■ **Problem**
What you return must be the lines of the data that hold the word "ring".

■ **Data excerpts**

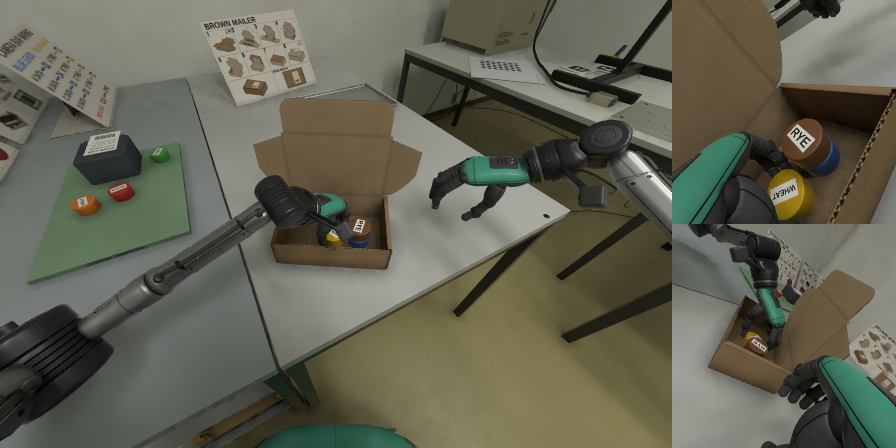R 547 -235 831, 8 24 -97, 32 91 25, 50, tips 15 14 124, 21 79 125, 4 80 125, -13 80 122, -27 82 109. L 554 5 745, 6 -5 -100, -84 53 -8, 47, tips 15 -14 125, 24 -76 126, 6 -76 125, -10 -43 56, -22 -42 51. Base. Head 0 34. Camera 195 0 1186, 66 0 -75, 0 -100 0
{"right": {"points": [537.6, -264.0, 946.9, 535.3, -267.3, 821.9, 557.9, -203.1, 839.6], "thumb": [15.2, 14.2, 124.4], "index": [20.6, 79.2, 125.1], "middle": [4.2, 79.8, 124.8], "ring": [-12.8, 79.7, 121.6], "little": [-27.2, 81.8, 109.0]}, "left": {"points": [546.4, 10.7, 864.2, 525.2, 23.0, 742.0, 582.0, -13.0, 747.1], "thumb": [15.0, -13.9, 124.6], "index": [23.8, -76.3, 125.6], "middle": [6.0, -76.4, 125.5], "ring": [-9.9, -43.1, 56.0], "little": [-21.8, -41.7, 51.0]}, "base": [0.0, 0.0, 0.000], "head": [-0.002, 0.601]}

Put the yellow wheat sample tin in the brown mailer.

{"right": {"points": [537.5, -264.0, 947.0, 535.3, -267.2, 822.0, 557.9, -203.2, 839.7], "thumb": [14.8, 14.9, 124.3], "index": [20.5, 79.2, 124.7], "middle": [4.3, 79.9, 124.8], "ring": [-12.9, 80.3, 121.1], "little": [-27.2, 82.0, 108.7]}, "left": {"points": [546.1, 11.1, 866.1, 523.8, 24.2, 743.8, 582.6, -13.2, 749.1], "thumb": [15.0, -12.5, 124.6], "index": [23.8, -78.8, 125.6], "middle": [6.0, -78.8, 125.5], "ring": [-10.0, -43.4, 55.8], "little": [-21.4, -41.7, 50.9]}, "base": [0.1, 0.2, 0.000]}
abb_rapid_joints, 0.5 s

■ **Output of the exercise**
{"right": {"points": [537.6, -264.0, 946.9, 535.3, -267.3, 821.9, 557.9, -203.1, 839.6], "thumb": [15.2, 14.2, 124.4], "index": [20.6, 79.2, 125.1], "middle": [4.2, 79.8, 124.8], "ring": [-12.8, 79.7, 121.6], "little": [-27.2, 81.8, 109.0]}, "left": {"points": [546.4, 10.7, 864.2, 525.2, 23.0, 742.0, 582.0, -13.0, 747.1], "thumb": [15.0, -13.9, 124.6], "index": [23.8, -76.3, 125.6], "middle": [6.0, -76.4, 125.5], "ring": [-9.9, -43.1, 56.0], "little": [-21.8, -41.7, 51.0]}, "base": [0.0, 0.0, 0.000], "head": [-0.002, 0.601]}
{"right": {"points": [537.5, -264.0, 947.0, 535.3, -267.2, 822.0, 557.9, -203.2, 839.7], "thumb": [14.8, 14.9, 124.3], "index": [20.5, 79.2, 124.7], "middle": [4.3, 79.9, 124.8], "ring": [-12.9, 80.3, 121.1], "little": [-27.2, 82.0, 108.7]}, "left": {"points": [546.1, 11.1, 866.1, 523.8, 24.2, 743.8, 582.6, -13.2, 749.1], "thumb": [15.0, -12.5, 124.6], "index": [23.8, -78.8, 125.6], "middle": [6.0, -78.8, 125.5], "ring": [-10.0, -43.4, 55.8], "little": [-21.4, -41.7, 50.9]}, "base": [0.1, 0.2, 0.000]}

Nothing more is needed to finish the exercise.